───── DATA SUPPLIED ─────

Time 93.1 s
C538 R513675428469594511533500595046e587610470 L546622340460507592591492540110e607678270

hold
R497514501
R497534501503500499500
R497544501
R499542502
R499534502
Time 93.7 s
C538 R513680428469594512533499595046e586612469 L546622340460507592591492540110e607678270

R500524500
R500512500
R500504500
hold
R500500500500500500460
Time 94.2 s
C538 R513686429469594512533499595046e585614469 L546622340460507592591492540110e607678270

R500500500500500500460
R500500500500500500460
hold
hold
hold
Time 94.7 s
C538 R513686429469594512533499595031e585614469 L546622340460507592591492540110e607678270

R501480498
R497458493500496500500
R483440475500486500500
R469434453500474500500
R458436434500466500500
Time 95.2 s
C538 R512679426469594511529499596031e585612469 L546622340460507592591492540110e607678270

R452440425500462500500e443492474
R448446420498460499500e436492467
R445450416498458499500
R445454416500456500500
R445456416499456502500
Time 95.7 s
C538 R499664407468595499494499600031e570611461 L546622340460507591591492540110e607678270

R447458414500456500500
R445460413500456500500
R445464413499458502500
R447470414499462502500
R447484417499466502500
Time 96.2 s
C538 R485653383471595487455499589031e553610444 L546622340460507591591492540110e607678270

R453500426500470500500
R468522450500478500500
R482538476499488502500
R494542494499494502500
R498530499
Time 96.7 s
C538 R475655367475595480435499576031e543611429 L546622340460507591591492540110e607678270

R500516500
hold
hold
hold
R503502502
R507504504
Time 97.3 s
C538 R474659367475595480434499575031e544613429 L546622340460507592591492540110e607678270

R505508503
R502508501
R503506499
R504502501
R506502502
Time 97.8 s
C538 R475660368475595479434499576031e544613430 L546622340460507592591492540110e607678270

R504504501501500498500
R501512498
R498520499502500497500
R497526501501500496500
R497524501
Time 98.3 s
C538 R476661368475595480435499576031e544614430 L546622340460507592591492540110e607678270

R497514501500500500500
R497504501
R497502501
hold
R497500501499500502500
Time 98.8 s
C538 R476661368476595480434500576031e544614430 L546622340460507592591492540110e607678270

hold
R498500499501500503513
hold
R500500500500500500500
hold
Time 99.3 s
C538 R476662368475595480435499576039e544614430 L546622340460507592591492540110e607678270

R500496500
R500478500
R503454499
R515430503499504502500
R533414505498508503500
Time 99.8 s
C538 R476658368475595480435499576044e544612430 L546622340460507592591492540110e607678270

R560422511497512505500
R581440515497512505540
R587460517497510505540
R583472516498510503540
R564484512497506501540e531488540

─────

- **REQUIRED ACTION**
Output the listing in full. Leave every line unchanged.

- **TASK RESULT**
Time 93.1 s
C538 R513675428469594511533500595046e587610470 L546622340460507592591492540110e607678270

hold
R497514501
R497534501503500499500
R497544501
R499542502
R499534502
Time 93.7 s
C538 R513680428469594512533499595046e586612469 L546622340460507592591492540110e607678270

R500524500
R500512500
R500504500
hold
R500500500500500500460
Time 94.2 s
C538 R513686429469594512533499595046e585614469 L546622340460507592591492540110e607678270

R500500500500500500460
R500500500500500500460
hold
hold
hold
Time 94.7 s
C538 R513686429469594512533499595031e585614469 L546622340460507592591492540110e607678270

R501480498
R497458493500496500500
R483440475500486500500
R469434453500474500500
R458436434500466500500
Time 95.2 s
C538 R512679426469594511529499596031e585612469 L546622340460507592591492540110e607678270

R452440425500462500500e443492474
R448446420498460499500e436492467
R445450416498458499500
R445454416500456500500
R445456416499456502500
Time 95.7 s
C538 R499664407468595499494499600031e570611461 L546622340460507591591492540110e607678270

R447458414500456500500
R445460413500456500500
R445464413499458502500
R447470414499462502500
R447484417499466502500
Time 96.2 s
C538 R485653383471595487455499589031e553610444 L546622340460507591591492540110e607678270

R453500426500470500500
R468522450500478500500
R482538476499488502500
R494542494499494502500
R498530499
Time 96.7 s
C538 R475655367475595480435499576031e543611429 L546622340460507591591492540110e607678270

R500516500
hold
hold
hold
R503502502
R507504504
Time 97.3 s
C538 R474659367475595480434499575031e544613429 L546622340460507592591492540110e607678270

R505508503
R502508501
R503506499
R504502501
R506502502
Time 97.8 s
C538 R475660368475595479434499576031e544613430 L546622340460507592591492540110e607678270

R504504501501500498500
R501512498
R498520499502500497500
R497526501501500496500
R497524501
Time 98.3 s
C538 R476661368475595480435499576031e544614430 L546622340460507592591492540110e607678270

R497514501500500500500
R497504501
R497502501
hold
R497500501499500502500
Time 98.8 s
C538 R476661368476595480434500576031e544614430 L546622340460507592591492540110e607678270

hold
R498500499501500503513
hold
R500500500500500500500
hold
Time 99.3 s
C538 R476662368475595480435499576039e544614430 L546622340460507592591492540110e607678270

R500496500
R500478500
R503454499
R515430503499504502500
R533414505498508503500
Time 99.8 s
C538 R476658368475595480435499576044e544612430 L546622340460507592591492540110e607678270

R560422511497512505500
R581440515497512505540
R587460517497510505540
R583472516498510503540
R564484512497506501540e531488540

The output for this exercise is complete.